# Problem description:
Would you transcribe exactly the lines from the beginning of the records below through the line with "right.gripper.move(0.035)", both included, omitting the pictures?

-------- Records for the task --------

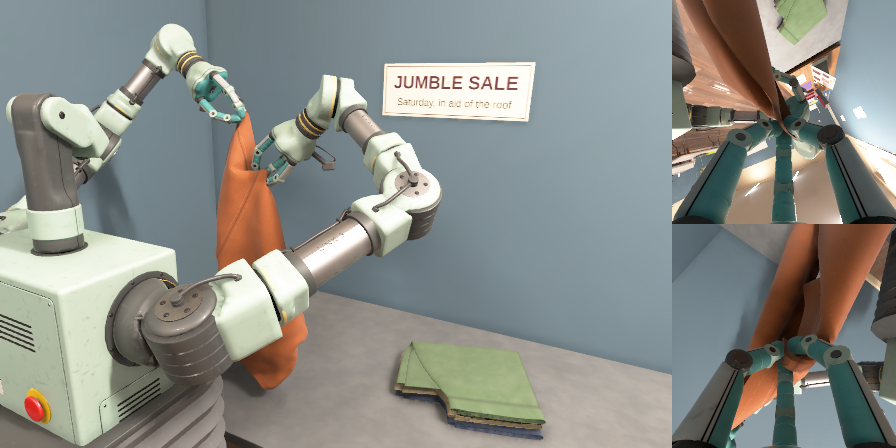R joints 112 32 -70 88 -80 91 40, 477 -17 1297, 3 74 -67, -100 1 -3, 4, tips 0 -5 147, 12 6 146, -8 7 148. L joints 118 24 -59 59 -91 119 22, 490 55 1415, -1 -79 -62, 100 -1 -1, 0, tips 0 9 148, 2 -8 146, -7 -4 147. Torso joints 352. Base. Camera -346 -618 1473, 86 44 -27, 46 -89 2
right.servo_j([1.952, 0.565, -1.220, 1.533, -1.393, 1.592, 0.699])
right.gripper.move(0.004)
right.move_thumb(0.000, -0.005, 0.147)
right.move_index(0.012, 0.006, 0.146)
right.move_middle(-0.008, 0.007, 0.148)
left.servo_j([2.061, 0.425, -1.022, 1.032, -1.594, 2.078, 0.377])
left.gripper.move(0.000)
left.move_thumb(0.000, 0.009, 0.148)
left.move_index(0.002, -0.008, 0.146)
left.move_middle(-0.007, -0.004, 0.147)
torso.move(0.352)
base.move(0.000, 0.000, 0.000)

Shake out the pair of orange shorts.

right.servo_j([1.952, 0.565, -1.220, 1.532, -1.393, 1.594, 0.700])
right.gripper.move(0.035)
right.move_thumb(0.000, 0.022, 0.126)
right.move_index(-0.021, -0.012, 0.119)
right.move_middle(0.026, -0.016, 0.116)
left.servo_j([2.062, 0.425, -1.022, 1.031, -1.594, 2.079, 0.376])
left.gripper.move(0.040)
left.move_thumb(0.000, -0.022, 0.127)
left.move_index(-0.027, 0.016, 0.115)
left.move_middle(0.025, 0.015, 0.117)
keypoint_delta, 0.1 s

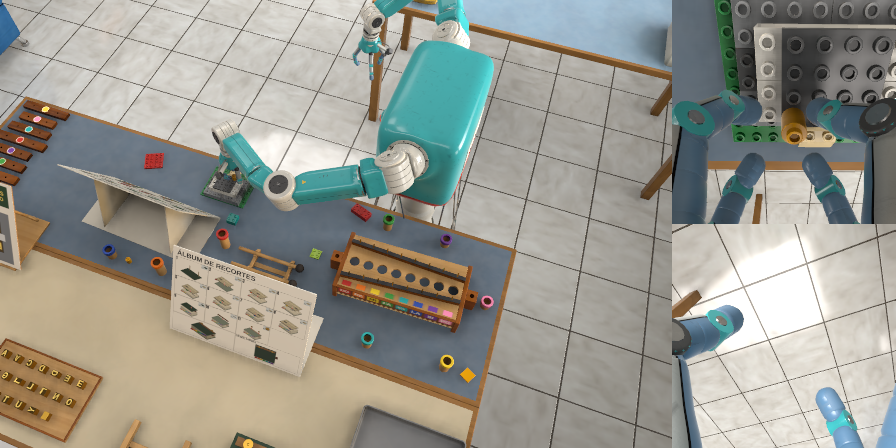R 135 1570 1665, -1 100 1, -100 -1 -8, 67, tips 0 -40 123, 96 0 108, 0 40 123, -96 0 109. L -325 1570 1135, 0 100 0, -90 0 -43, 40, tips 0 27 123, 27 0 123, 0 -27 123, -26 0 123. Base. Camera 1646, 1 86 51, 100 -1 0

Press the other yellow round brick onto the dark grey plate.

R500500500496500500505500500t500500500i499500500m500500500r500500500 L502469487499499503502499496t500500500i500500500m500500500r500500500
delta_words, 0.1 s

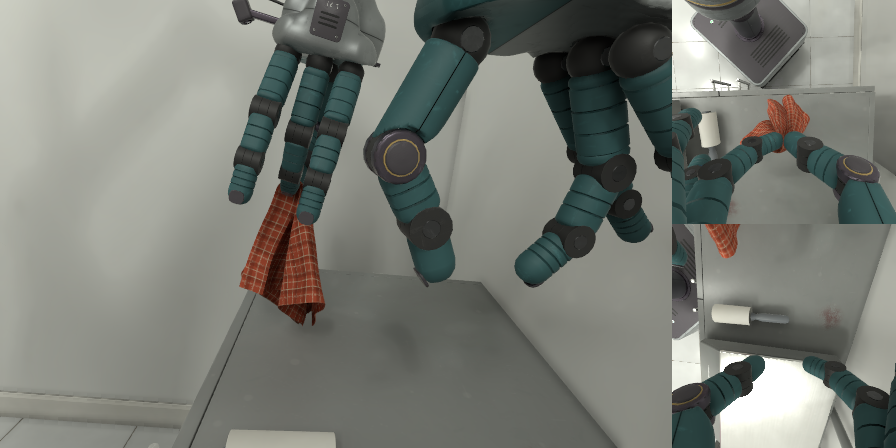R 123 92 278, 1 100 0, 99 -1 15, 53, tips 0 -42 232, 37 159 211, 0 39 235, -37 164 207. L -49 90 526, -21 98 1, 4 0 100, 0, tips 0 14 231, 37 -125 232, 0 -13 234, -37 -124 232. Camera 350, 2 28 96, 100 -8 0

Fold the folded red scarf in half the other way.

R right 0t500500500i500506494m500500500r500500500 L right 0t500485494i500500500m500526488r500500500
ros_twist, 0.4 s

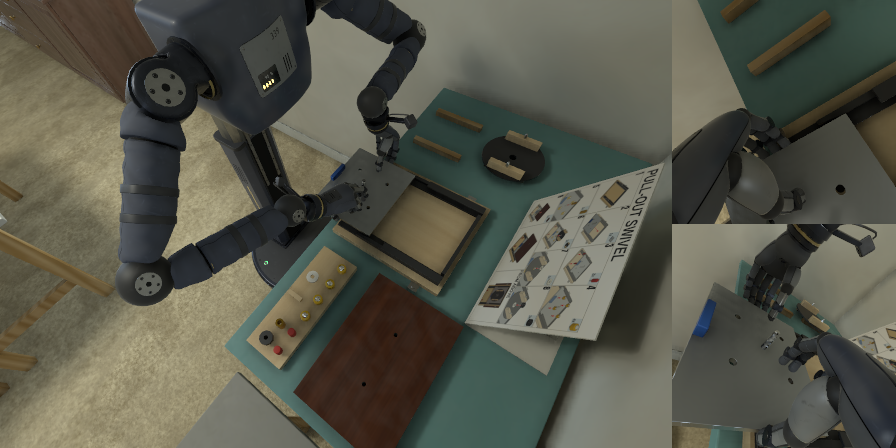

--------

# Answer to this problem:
R joints 112 32 -70 88 -80 91 40, 477 -17 1297, 3 74 -67, -100 1 -3, 4, tips 0 -5 147, 12 6 146, -8 7 148. L joints 118 24 -59 59 -91 119 22, 490 55 1415, -1 -79 -62, 100 -1 -1, 0, tips 0 9 148, 2 -8 146, -7 -4 147. Torso joints 352. Base. Camera -346 -618 1473, 86 44 -27, 46 -89 2
right.servo_j([1.952, 0.565, -1.220, 1.533, -1.393, 1.592, 0.699])
right.gripper.move(0.004)
right.move_thumb(0.000, -0.005, 0.147)
right.move_index(0.012, 0.006, 0.146)
right.move_middle(-0.008, 0.007, 0.148)
left.servo_j([2.061, 0.425, -1.022, 1.032, -1.594, 2.078, 0.377])
left.gripper.move(0.000)
left.move_thumb(0.000, 0.009, 0.148)
left.move_index(0.002, -0.008, 0.146)
left.move_middle(-0.007, -0.004, 0.147)
torso.move(0.352)
base.move(0.000, 0.000, 0.000)

Shake out the pair of orange shorts.

right.servo_j([1.952, 0.565, -1.220, 1.532, -1.393, 1.594, 0.700])
right.gripper.move(0.035)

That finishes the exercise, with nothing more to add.